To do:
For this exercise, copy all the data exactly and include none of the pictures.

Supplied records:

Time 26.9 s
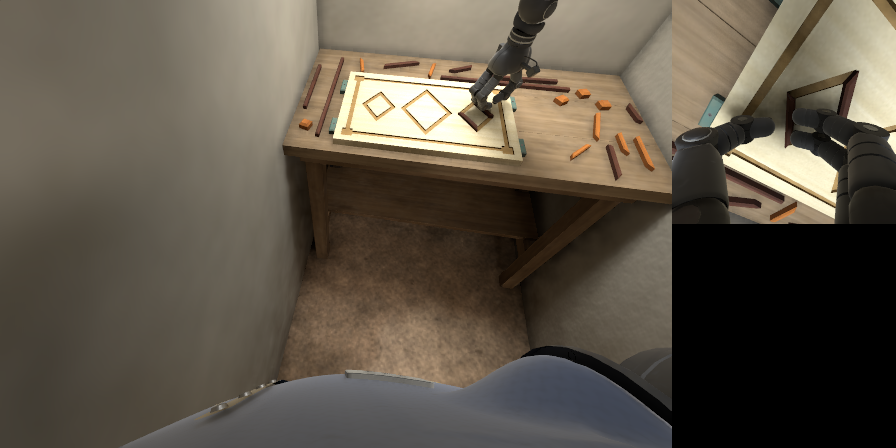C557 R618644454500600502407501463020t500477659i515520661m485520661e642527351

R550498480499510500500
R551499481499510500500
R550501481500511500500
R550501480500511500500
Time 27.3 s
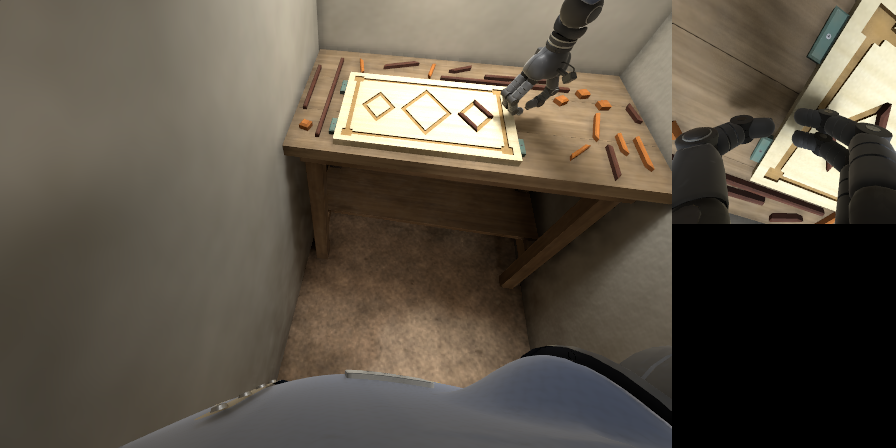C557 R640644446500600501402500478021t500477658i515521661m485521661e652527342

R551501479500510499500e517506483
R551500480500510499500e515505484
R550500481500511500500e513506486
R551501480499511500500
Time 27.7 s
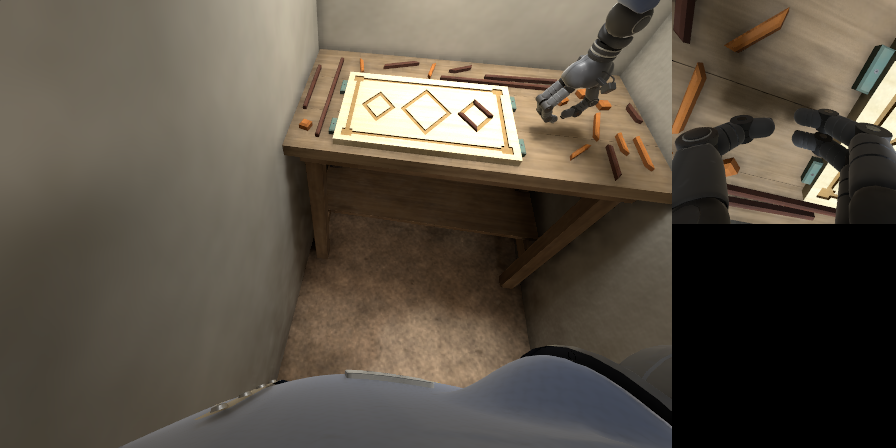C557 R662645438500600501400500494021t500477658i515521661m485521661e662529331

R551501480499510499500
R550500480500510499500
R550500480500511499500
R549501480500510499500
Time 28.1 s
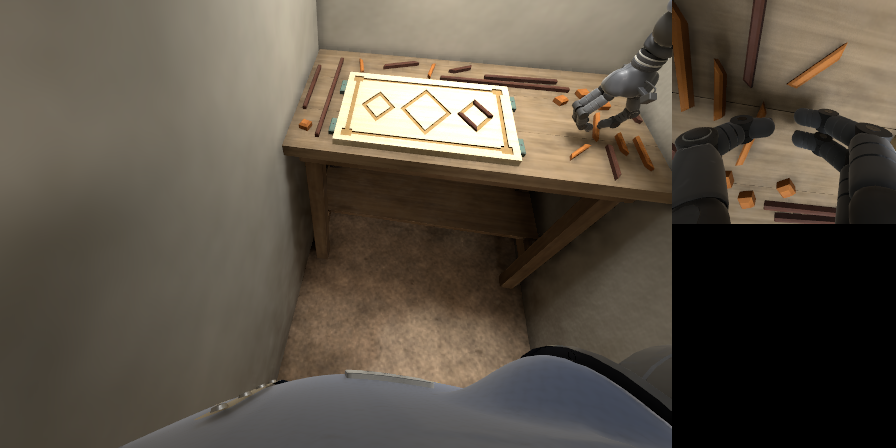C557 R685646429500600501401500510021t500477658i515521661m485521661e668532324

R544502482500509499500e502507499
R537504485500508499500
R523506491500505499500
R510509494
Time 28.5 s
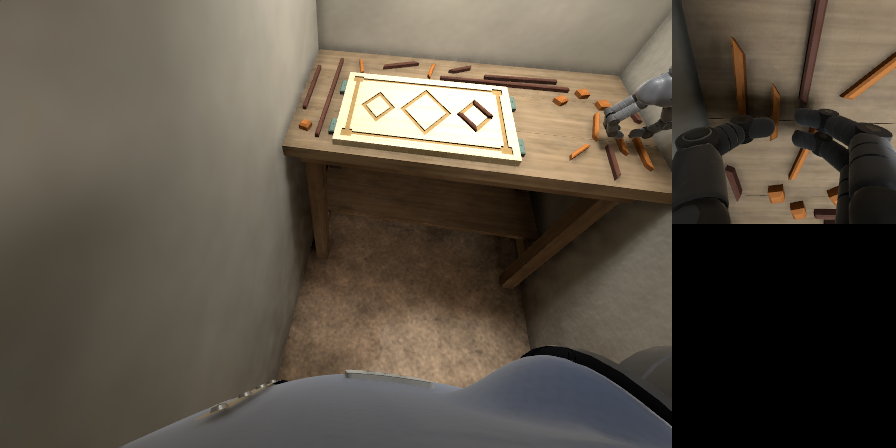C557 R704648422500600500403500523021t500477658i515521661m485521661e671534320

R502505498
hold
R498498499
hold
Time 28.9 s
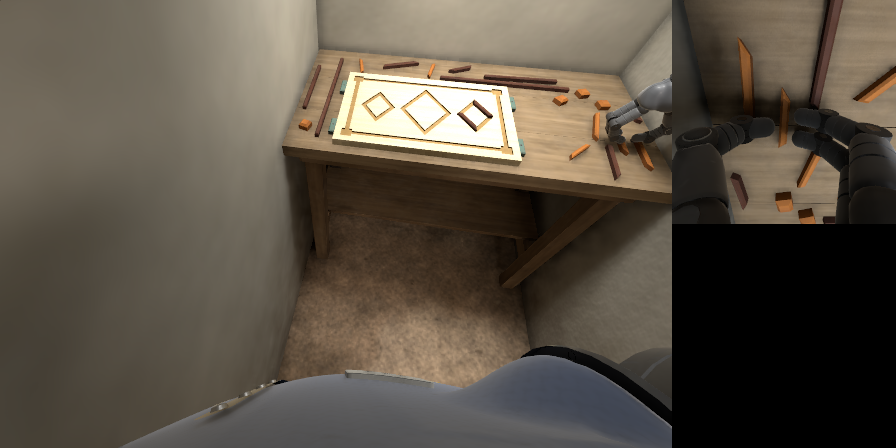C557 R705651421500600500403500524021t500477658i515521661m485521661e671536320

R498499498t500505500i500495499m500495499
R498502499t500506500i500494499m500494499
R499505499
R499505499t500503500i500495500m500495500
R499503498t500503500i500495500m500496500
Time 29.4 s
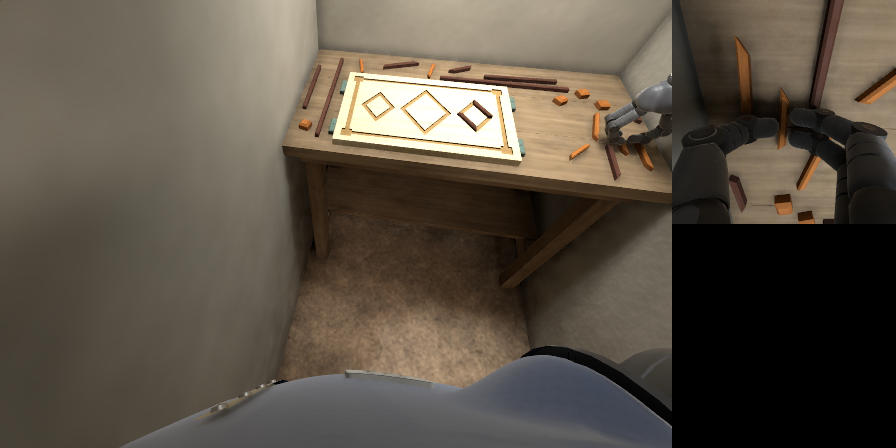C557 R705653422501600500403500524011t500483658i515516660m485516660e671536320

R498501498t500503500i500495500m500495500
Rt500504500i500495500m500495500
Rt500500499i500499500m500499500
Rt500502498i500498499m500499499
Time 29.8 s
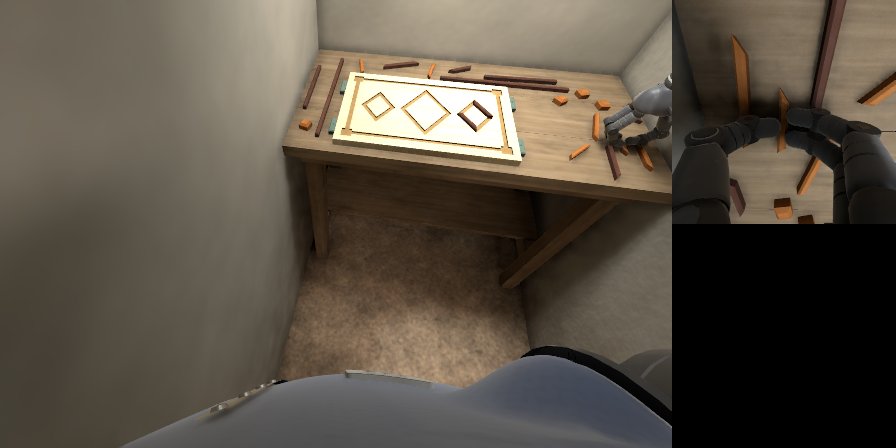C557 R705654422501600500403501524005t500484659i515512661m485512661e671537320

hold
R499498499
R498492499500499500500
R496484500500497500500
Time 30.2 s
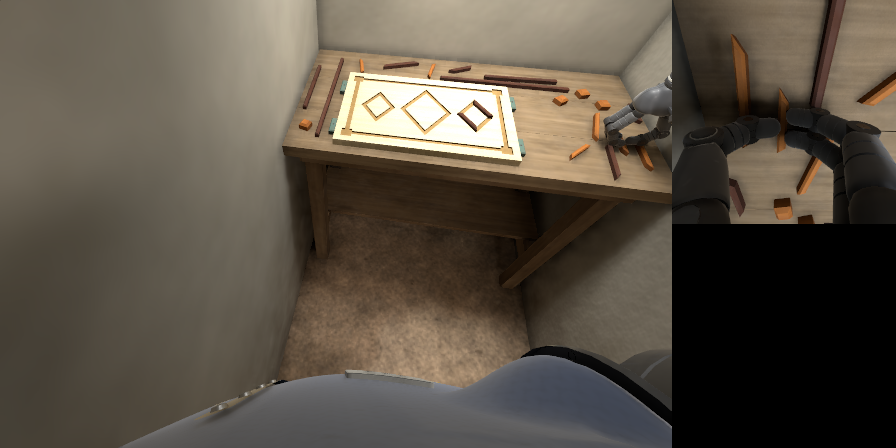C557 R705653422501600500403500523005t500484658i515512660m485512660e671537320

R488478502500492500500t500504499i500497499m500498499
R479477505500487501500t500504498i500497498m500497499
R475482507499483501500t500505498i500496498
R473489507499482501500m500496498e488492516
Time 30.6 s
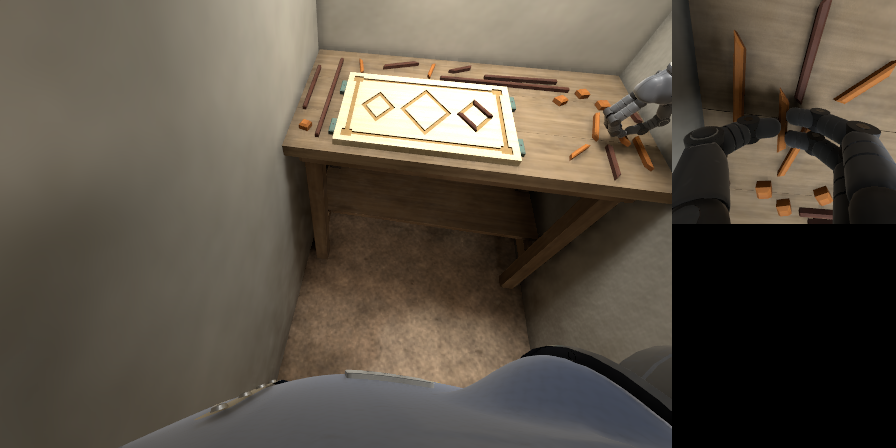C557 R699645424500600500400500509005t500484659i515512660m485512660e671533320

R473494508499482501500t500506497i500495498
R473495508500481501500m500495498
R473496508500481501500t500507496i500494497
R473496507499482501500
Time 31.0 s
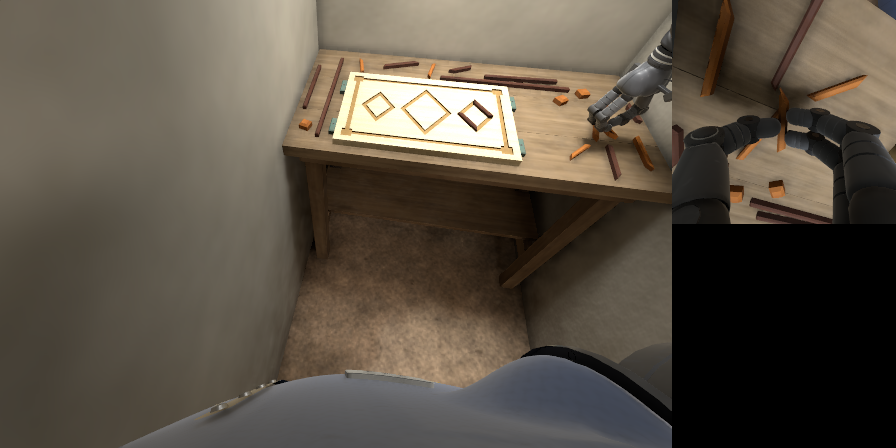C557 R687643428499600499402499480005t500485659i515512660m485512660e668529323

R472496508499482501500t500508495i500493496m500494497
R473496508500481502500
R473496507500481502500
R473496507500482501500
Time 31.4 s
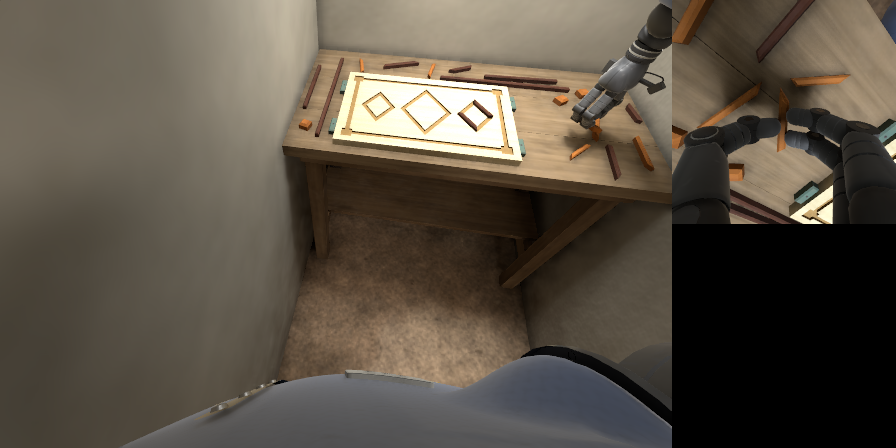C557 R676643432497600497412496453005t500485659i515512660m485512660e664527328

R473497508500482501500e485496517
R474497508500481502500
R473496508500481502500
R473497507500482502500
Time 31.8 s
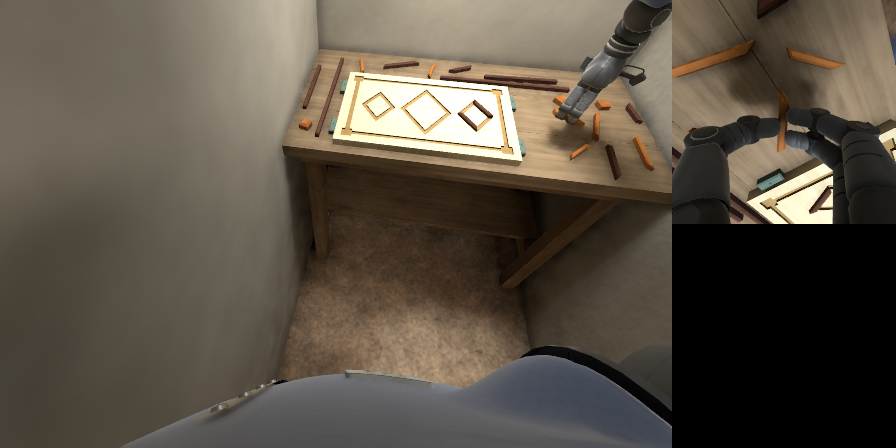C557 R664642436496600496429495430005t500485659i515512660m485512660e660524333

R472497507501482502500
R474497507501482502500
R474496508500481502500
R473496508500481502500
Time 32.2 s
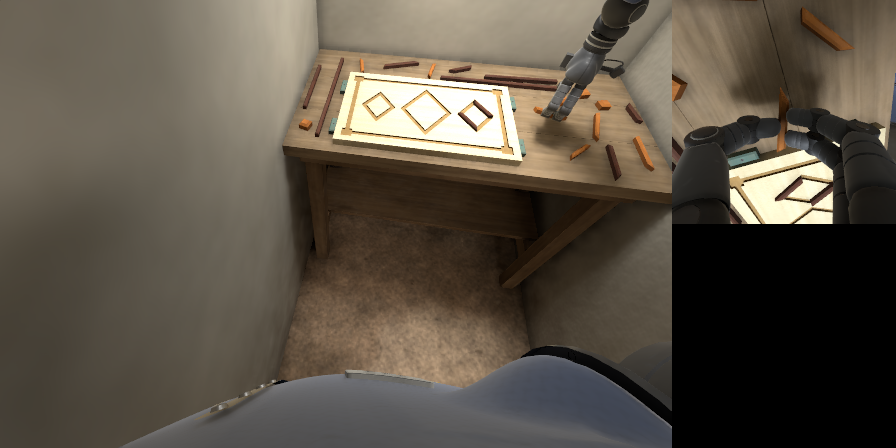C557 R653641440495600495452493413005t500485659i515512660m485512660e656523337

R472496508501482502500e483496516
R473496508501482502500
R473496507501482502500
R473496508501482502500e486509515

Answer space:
Time 26.9 s
C557 R618644454500600502407501463020t500477659i515520661m485520661e642527351

R550498480499510500500
R551499481499510500500
R550501481500511500500
R550501480500511500500
Time 27.3 s
C557 R640644446500600501402500478021t500477658i515521661m485521661e652527342

R551501479500510499500e517506483
R551500480500510499500e515505484
R550500481500511500500e513506486
R551501480499511500500
Time 27.7 s
C557 R662645438500600501400500494021t500477658i515521661m485521661e662529331

R551501480499510499500
R550500480500510499500
R550500480500511499500
R549501480500510499500
Time 28.1 s
C557 R685646429500600501401500510021t500477658i515521661m485521661e668532324

R544502482500509499500e502507499
R537504485500508499500
R523506491500505499500
R510509494
Time 28.5 s
C557 R704648422500600500403500523021t500477658i515521661m485521661e671534320

R502505498
hold
R498498499
hold
Time 28.9 s
C557 R705651421500600500403500524021t500477658i515521661m485521661e671536320

R498499498t500505500i500495499m500495499
R498502499t500506500i500494499m500494499
R499505499
R499505499t500503500i500495500m500495500
R499503498t500503500i500495500m500496500
Time 29.4 s
C557 R705653422501600500403500524011t500483658i515516660m485516660e671536320

R498501498t500503500i500495500m500495500
Rt500504500i500495500m500495500
Rt500500499i500499500m500499500
Rt500502498i500498499m500499499
Time 29.8 s
C557 R705654422501600500403501524005t500484659i515512661m485512661e671537320

hold
R499498499
R498492499500499500500
R496484500500497500500
Time 30.2 s
C557 R705653422501600500403500523005t500484658i515512660m485512660e671537320

R488478502500492500500t500504499i500497499m500498499
R479477505500487501500t500504498i500497498m500497499
R475482507499483501500t500505498i500496498
R473489507499482501500m500496498e488492516
Time 30.6 s
C557 R699645424500600500400500509005t500484659i515512660m485512660e671533320

R473494508499482501500t500506497i500495498
R473495508500481501500m500495498
R473496508500481501500t500507496i500494497
R473496507499482501500
Time 31.0 s
C557 R687643428499600499402499480005t500485659i515512660m485512660e668529323

R472496508499482501500t500508495i500493496m500494497
R473496508500481502500
R473496507500481502500
R473496507500482501500
Time 31.4 s
C557 R676643432497600497412496453005t500485659i515512660m485512660e664527328

R473497508500482501500e485496517
R474497508500481502500
R473496508500481502500
R473497507500482502500
Time 31.8 s
C557 R664642436496600496429495430005t500485659i515512660m485512660e660524333

R472497507501482502500
R474497507501482502500
R474496508500481502500
R473496508500481502500
Time 32.2 s
C557 R653641440495600495452493413005t500485659i515512660m485512660e656523337

R472496508501482502500e483496516
R473496508501482502500
R473496507501482502500
R473496508501482502500e486509515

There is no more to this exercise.